VMware’s 5G and Telco Push With Uhana

Uhana solutions will be injected into VMware’s Telco Cloud and Edge Cloud portfolio aimed at providing the telecom industry to help with the transition to 5G. Additionally, Uhana technology will empower intelligence and analytics for VMware Smart Assurance and VMware Smart Experience products.

VMware Smart Assurance is an automated service assurance solution designed to bridge the gap between the virtual and physical worlds. It provides holistic monitoring and network management across all layers for rapid insights and improved customer experience. VMware Smart Experience is a modular big data product that consumes data streams and provide real-time analytics capabilities to generate insights to solve problems.
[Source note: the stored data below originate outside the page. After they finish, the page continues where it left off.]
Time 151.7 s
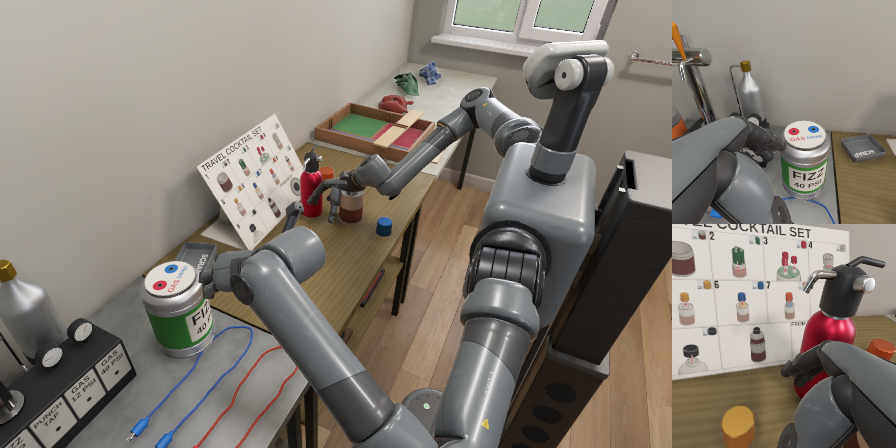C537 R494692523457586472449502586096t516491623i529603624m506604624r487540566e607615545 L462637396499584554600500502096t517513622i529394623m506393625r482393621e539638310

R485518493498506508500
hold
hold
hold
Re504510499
VMware’s Telco Cloud business is a multi-cloud strategy to enable the unification of a network and IT environment while connecting it to private enterprise clouds, edge clouds and public clouds. VMware’s teclo cloud platform includes technologies such as software-defined WAN (SD-WAN), managed security and digital workspace solutions.

Uhana’s cloud software platform uses neural networking to boost the automation capabilities of CSP networks which can be added to either public or private cloud infrastructure. “Uhana will further support VMware’s ability to support and to serve the telecom industry and deepen intelligence in the journey to 5G,” said Sachin Katti, co-founder of Uhana in a statement.

VMware’s 11-Month M&A Tear

VMware has been on an acquisition binge over the past 11 months, announcing plans to buy a total of seven companies including its August 2018 purchase of CloudHealth Technologies. The Uhana and Bitfusion acquisition announcements came just a week apart from each other this month.

This year, VMware closed the acquisition of software networking innovator Avi Networks in a move to bring the public cloud experience to the data center by creating the “industry’s only complete software-defined networking stack” built for the modern multi-cloud era. For a total price tag of $550 million, VMware acquired Kubernetes star Heptio in late 2018.

With the except of Heptio, the seven acquisitions -- which also includes application deployment specialist Bitnami and AetherPal – have had no financial terms attached to the deals. However, it is sufficient to say that VMware has spent well over $1 billion in acquisitions over the past 11 months as its strategic and operational relationship with Dell Technologies hits its stride.